To prowadzi mnie do mojego punktu widzenia na temat tego, jak firmy luźno używają terminu klimatyzator w odniesieniu do tych gadżetów. Nic jeszcze nie zbliżyło się do zapewnienia chłodnej, orzeźwiającej bryzy, jakiej oczekujesz od tradycyjnego powietrza kondycjoner — i rozumiem, że miniaturyzacja procesu pod kątem przenośności jest dla niego wyzwaniem własny. Mimo to firmy muszą lepiej klasyfikować te gadżety, aby nie zbliżały się do granicy fałszywej reklamy. Bardziej odpowiednią klasyfikacją dla Torras Coolify jest nośna chłodząca opaska na szyję. Tak ma to większy sens.

Lepsze coś niż nic

Przyznam jednak, że Torras Coolify może sprawić, że większość sytuacji będzie znośna. Chociaż nie jest to prawdziwy klimatyzator w tym sensie, że wydobywa się z niego chłodne powietrze, to jednak ulgę, jaką zapewnia od ciepła i wilgoci podczas gdy na świeżym powietrzu jest mile widziane. Trudno jednak go sprzedać, biorąc pod uwagę cenę naklejki wynoszącą 149 dolarów. To pokaźna suma do wydania, zwłaszcza jeśli można znaleźć porządny, poręczny wentylator, który można zawiesić na szyi za mniej niż 50 dolarów.
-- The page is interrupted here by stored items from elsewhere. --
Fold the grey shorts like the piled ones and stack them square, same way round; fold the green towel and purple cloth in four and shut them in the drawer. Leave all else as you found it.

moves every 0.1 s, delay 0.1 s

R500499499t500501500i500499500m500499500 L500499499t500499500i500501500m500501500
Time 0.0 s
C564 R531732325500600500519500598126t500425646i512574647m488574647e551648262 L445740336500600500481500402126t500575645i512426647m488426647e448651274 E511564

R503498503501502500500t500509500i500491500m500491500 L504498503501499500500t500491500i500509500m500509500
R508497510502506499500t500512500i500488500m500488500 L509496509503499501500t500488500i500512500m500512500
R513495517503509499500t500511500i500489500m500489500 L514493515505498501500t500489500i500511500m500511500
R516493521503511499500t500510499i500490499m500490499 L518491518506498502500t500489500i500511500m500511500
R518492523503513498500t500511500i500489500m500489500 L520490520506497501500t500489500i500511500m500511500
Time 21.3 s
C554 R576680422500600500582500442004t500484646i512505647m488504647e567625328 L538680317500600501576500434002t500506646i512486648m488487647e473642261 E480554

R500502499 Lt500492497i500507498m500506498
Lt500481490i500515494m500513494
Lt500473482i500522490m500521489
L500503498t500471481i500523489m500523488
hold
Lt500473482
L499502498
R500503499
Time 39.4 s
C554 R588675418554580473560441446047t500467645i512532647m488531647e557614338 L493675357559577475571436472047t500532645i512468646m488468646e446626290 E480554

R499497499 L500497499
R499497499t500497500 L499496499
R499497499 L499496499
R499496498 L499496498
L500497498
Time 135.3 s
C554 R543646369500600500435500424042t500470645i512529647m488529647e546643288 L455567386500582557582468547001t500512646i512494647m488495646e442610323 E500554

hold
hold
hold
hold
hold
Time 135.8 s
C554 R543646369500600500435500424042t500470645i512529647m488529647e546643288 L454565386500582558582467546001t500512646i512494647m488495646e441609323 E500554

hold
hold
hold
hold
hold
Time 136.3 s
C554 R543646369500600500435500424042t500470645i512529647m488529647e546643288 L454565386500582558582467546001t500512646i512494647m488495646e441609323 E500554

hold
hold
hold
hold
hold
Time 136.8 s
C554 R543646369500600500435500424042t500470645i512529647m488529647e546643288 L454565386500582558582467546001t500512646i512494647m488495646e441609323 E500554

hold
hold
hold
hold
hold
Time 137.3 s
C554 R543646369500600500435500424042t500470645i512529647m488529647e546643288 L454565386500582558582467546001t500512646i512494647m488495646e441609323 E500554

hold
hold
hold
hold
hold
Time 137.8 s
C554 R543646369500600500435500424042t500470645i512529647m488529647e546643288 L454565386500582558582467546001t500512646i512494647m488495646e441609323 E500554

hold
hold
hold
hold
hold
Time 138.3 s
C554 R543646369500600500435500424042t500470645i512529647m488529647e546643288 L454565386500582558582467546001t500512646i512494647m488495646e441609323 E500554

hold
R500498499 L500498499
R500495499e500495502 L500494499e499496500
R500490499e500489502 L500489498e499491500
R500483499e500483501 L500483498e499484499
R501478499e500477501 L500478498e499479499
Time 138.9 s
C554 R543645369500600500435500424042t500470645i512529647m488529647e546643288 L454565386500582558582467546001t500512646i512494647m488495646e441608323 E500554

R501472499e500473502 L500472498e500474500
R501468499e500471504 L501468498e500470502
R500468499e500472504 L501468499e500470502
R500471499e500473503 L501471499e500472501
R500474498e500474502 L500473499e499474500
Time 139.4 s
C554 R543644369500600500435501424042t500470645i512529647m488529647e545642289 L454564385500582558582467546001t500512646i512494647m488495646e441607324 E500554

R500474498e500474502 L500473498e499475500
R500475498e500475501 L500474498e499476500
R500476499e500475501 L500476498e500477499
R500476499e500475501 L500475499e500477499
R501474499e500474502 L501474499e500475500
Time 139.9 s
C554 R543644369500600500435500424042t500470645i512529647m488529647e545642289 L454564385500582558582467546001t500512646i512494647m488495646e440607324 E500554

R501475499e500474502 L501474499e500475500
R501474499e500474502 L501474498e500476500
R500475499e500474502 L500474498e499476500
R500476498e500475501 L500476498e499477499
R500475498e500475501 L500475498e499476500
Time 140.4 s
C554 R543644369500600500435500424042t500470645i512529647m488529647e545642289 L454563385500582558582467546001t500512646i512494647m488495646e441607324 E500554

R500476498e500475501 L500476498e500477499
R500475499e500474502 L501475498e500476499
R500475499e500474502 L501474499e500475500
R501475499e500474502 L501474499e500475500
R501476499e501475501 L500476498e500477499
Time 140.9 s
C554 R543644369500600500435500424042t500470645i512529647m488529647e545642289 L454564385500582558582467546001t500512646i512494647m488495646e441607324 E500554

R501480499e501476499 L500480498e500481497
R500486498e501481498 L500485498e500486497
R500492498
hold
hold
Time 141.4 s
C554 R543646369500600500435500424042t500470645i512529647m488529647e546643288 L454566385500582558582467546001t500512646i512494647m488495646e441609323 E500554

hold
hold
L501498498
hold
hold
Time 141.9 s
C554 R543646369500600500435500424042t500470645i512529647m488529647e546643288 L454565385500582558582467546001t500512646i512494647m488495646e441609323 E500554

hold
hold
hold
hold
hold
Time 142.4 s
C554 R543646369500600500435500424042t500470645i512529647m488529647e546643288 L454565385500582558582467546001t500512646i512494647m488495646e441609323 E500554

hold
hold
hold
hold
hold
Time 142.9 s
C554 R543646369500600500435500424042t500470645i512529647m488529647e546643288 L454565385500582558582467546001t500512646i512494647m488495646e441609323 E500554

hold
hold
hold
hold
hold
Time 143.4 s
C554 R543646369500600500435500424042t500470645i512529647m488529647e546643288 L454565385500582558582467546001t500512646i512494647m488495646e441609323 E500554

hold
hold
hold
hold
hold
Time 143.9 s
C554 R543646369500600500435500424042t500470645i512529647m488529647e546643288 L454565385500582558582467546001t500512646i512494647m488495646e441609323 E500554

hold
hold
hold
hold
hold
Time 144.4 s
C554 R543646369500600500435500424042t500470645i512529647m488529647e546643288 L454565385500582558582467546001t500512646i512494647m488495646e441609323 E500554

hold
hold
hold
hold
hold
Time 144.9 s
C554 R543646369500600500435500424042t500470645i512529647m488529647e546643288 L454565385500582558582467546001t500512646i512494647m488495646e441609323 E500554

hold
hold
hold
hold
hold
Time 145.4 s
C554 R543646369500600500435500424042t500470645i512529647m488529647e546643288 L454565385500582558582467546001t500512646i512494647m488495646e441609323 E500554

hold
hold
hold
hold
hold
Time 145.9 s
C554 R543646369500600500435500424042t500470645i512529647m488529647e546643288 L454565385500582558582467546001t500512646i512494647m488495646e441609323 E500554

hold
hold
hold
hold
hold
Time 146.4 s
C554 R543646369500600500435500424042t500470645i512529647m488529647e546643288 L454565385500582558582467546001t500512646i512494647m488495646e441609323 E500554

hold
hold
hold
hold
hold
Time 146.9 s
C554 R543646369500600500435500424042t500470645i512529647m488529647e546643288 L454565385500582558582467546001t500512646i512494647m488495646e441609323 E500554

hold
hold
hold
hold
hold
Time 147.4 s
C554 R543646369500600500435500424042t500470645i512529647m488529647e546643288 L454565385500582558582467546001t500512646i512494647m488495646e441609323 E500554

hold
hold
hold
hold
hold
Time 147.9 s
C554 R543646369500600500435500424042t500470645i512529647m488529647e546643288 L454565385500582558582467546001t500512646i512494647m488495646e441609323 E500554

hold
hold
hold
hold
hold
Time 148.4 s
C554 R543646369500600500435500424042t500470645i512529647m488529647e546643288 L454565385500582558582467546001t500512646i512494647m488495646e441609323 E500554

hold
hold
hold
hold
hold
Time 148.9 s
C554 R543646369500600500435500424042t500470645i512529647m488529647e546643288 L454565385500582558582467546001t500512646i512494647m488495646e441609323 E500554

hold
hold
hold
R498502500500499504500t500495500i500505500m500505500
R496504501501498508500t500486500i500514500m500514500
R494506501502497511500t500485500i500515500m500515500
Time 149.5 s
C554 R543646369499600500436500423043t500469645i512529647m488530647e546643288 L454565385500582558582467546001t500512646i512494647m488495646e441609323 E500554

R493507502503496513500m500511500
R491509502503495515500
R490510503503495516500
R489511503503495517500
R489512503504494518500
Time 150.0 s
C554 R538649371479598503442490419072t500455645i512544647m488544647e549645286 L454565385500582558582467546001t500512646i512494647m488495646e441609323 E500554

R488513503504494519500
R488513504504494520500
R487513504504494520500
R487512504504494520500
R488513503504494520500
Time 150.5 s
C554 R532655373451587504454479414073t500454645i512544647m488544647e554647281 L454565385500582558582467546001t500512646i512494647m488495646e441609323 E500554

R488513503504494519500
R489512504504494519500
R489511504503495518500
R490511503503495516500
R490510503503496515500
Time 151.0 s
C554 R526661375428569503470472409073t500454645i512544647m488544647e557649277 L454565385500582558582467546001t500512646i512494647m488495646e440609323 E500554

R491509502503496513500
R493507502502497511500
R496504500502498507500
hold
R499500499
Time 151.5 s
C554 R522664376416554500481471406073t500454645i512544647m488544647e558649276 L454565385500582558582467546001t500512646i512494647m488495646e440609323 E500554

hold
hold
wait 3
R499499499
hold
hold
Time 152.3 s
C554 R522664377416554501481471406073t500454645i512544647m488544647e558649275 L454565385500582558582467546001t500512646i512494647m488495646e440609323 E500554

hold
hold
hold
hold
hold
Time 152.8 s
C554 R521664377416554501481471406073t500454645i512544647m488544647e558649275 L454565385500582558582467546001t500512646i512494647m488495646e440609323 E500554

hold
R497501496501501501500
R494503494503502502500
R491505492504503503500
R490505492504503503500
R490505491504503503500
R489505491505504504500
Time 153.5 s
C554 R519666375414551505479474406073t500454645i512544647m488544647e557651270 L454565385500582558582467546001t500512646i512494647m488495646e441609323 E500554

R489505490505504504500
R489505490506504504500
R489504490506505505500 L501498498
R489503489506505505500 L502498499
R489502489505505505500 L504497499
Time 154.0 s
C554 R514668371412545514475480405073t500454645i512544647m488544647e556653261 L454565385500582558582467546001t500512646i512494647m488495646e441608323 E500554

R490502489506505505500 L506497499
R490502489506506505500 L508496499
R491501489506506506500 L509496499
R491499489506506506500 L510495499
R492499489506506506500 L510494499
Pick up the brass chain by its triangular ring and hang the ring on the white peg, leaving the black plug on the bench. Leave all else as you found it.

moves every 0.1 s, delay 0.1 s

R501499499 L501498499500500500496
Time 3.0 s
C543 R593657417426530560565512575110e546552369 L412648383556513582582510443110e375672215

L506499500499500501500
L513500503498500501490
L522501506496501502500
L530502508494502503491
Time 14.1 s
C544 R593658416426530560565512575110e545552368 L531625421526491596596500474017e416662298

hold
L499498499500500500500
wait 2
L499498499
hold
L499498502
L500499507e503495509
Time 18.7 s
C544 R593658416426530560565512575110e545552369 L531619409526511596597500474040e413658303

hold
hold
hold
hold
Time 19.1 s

Torras Coolify noszony na szyi.
John Velasco / Trendy cyfrowe

Koszt wynika oczywiście z unikalnej technologii ceramicznego grzejnika półprzewodnikowego, który zapewnia schłodzenie do 18 stopni Fahrenheita w około trzy sekundy. nie spotkałem coś takiego wcześniej, ale jestem pod wrażeniem tego, jak chłodno staje się płyta po krótkim noszeniu. Ma także imponujący czas pracy baterii wynoszący osiem godzin. Używałem go bezpośrednio przez kilka godzin, co jest maksymalnym czasem, jaki go nosiłem.

Teraz, gdy na wschodnim wybrzeżu trwa sezon huraganów, taki gadżet z pewnością się przyda przydatne, gdy zabraknie prądu. Zamiast cierpieć z powodu lepkiej pogody, mogę przynajmniej poczuć ulgę. Lepiej mieć coś niż nic.

Zalecenia redaktorów

  • To nie jest AirPod – to urządzenie do noszenia, jakiego nie widziałem wcześniej
  • Sony zapewnia chłód w podróży dzięki przenośnemu klimatyzatorowi
  • Klimatyzator CoolingStyle zapewnia chłód na zewnątrz i wewnątrz

Ulepsz swój styl życiaDigital Trends pomaga czytelnikom śledzić szybko rozwijający się świat technologii dzięki najnowszym wiadomościom, zabawnym recenzjom produktów, wnikliwym artykułom redakcyjnym i jedynym w swoim rodzaju zajawkom.